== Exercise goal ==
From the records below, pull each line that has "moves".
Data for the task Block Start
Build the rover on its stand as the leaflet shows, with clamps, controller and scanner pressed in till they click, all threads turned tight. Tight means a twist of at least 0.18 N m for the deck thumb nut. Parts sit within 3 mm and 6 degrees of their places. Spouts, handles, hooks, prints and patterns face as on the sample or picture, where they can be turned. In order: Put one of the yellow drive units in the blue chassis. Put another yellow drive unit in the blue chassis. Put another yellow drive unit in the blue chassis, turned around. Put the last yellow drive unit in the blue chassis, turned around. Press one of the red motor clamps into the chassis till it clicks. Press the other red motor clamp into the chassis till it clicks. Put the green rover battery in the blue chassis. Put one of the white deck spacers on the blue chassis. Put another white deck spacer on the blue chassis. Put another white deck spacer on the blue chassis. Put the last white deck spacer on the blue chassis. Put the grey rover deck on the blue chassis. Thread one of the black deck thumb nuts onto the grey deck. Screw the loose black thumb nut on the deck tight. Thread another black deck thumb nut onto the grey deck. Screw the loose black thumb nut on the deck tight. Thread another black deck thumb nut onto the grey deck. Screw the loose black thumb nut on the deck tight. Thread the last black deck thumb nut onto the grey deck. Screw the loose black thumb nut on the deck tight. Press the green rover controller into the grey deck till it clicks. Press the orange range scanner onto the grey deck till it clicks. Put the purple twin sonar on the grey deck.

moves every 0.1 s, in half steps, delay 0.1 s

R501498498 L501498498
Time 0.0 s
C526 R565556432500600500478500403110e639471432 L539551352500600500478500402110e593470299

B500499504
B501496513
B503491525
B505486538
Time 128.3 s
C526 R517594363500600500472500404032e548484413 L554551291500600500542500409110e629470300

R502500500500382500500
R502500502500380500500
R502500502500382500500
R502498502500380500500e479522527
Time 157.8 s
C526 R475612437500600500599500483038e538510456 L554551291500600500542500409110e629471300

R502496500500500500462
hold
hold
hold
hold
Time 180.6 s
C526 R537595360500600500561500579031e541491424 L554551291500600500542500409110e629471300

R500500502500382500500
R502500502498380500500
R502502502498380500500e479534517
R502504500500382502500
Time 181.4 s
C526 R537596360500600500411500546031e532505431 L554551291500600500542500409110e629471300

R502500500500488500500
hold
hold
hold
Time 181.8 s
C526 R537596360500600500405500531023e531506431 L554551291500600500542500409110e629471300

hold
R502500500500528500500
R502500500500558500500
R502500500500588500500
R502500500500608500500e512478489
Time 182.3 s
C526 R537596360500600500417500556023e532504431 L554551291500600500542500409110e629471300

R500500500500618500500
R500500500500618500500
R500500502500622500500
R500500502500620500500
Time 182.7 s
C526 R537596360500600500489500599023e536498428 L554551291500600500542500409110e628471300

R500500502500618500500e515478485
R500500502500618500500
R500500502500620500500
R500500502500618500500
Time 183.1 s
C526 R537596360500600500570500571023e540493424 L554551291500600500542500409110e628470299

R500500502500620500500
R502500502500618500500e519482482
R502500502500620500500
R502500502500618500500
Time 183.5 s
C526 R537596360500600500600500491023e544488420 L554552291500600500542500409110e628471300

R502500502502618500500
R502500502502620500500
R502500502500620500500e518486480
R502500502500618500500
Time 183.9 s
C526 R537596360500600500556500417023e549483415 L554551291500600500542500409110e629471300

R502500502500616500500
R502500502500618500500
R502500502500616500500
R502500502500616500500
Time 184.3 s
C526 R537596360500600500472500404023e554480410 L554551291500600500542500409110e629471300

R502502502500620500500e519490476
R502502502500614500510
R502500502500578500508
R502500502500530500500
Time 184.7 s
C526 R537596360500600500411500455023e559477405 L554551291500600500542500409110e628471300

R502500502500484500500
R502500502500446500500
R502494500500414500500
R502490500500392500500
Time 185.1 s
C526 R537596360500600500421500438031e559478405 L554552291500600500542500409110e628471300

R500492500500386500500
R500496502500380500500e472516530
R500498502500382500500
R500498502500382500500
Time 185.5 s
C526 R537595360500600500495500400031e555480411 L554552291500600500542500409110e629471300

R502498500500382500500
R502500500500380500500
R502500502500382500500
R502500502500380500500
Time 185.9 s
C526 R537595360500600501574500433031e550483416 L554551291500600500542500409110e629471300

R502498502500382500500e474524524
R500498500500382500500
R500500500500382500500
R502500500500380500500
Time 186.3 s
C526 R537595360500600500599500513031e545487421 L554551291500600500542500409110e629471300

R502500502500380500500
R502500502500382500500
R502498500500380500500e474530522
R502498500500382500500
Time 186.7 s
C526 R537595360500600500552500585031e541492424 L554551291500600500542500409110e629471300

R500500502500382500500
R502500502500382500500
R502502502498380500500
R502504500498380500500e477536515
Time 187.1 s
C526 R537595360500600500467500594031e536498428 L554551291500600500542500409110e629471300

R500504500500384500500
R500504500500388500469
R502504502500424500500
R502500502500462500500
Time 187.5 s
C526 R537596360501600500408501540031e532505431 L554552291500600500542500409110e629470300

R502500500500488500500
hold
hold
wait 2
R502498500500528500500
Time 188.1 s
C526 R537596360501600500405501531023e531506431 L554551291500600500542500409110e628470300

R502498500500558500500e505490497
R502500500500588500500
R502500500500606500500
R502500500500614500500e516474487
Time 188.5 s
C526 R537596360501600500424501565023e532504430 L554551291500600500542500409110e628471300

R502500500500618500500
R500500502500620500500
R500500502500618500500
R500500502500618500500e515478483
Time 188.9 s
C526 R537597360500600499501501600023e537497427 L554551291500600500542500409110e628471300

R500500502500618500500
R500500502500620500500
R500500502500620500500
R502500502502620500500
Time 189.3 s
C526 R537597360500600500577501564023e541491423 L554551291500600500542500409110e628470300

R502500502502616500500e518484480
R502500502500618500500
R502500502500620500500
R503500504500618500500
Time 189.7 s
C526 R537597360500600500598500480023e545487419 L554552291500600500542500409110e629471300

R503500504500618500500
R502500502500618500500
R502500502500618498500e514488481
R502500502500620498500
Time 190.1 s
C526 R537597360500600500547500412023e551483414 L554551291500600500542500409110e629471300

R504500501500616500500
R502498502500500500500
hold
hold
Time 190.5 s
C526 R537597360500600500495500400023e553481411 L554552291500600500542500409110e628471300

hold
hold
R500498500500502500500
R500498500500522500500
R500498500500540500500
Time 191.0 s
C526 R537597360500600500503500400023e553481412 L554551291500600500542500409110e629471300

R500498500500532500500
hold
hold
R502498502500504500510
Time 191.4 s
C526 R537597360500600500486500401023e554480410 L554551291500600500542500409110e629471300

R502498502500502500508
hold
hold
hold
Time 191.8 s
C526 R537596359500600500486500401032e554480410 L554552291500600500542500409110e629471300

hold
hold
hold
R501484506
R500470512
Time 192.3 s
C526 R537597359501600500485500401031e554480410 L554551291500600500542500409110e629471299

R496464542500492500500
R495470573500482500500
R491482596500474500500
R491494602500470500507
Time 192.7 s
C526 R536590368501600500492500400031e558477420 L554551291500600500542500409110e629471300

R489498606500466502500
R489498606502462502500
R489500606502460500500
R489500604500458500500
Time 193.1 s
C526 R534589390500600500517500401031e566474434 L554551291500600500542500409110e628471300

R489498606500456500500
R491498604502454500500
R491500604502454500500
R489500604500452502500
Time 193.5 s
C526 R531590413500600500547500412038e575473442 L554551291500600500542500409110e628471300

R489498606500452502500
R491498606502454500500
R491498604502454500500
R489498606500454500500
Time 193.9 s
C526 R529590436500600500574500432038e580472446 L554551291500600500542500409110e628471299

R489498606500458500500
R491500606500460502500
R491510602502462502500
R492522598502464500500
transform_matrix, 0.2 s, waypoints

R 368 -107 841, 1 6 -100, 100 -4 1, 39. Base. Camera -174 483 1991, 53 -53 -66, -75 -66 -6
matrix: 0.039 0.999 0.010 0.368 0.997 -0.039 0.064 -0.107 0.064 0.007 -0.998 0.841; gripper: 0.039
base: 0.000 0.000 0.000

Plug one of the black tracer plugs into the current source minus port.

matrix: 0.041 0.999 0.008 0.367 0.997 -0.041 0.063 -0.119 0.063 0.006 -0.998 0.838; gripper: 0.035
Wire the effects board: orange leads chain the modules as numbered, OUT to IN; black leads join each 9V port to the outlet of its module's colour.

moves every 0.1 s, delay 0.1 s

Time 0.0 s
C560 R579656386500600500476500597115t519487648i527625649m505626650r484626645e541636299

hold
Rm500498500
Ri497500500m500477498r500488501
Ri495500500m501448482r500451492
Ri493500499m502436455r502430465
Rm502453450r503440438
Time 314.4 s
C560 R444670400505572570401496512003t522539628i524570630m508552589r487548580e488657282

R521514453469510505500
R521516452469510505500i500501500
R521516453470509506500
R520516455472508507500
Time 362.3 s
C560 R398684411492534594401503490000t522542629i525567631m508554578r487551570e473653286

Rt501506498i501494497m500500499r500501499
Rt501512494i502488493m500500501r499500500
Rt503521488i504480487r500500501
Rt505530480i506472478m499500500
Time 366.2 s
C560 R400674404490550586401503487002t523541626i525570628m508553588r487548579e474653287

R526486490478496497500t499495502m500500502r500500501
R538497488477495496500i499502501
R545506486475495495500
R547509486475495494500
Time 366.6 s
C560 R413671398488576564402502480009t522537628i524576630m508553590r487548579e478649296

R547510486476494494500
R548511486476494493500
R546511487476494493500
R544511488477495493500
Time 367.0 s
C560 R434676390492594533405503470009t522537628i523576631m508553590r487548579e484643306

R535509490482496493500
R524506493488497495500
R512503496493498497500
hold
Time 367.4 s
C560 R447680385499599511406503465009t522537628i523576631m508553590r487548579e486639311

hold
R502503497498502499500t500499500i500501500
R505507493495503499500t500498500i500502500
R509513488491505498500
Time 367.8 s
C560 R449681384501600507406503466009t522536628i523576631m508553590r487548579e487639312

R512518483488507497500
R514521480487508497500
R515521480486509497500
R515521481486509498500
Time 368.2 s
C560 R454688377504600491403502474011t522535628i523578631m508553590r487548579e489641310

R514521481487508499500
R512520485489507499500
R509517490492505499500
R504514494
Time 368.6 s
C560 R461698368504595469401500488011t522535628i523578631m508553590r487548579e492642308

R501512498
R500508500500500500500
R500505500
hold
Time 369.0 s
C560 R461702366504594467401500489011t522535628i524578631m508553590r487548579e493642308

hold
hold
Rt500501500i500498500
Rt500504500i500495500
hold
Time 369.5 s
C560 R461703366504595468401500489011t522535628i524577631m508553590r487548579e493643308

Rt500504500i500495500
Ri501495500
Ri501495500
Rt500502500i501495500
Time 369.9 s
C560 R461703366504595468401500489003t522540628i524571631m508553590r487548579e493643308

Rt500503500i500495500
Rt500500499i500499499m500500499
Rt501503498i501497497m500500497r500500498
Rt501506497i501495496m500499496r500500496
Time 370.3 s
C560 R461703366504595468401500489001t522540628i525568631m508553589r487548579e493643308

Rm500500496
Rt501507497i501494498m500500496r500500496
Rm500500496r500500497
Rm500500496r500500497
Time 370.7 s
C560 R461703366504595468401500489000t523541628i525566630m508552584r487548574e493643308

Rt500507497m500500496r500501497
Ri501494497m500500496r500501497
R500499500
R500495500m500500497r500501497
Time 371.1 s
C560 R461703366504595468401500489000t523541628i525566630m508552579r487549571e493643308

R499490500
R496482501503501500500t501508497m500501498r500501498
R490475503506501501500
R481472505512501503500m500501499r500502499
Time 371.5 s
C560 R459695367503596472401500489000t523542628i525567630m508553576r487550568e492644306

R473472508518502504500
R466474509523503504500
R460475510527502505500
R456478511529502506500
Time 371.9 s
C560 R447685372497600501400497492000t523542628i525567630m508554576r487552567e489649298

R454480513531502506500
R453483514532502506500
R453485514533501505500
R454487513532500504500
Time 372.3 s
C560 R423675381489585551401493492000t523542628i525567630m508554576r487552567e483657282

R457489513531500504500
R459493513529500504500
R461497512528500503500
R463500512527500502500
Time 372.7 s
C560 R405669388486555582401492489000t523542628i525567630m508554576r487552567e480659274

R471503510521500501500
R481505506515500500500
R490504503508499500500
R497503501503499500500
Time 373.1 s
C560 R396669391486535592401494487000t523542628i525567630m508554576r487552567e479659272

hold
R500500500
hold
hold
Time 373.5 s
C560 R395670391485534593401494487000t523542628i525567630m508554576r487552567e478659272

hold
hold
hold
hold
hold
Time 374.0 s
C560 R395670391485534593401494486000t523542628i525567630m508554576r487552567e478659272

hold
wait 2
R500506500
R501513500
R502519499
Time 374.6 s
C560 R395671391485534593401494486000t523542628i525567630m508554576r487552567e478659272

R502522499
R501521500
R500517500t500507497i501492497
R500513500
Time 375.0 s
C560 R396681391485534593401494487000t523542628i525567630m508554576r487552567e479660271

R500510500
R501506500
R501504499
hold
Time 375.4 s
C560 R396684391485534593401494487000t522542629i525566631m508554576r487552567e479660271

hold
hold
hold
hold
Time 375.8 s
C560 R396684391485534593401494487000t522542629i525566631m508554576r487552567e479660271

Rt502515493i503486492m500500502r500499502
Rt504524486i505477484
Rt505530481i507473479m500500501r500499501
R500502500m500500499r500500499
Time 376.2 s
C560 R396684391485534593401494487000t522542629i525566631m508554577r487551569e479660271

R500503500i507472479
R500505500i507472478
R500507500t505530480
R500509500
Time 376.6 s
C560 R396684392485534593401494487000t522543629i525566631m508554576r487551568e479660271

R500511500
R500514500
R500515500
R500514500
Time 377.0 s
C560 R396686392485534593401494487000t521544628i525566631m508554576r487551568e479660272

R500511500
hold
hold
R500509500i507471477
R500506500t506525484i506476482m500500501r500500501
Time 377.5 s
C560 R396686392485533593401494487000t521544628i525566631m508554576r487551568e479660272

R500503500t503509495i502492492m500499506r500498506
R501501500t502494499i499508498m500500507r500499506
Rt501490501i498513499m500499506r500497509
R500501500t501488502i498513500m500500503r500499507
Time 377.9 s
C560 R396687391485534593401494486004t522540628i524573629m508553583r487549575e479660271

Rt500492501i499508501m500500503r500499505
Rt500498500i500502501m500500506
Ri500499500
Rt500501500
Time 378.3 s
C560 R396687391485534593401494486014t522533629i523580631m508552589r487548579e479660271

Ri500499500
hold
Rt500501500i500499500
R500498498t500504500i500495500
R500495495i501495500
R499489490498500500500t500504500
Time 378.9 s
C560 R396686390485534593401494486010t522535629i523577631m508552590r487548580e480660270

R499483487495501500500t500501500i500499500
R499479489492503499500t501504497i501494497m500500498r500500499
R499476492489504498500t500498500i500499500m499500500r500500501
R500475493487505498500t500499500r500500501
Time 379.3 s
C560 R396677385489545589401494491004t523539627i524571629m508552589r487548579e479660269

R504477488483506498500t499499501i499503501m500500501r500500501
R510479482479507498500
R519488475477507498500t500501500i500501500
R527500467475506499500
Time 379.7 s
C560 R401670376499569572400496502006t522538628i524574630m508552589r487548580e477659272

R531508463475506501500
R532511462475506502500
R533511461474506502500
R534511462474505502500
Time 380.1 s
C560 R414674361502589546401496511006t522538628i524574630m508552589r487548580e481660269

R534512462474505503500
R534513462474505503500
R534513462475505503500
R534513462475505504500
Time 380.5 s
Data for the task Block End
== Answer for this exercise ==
moves every 0.1 s, in half steps, delay 0.1 s
moves every 0.1 s, delay 0.1 s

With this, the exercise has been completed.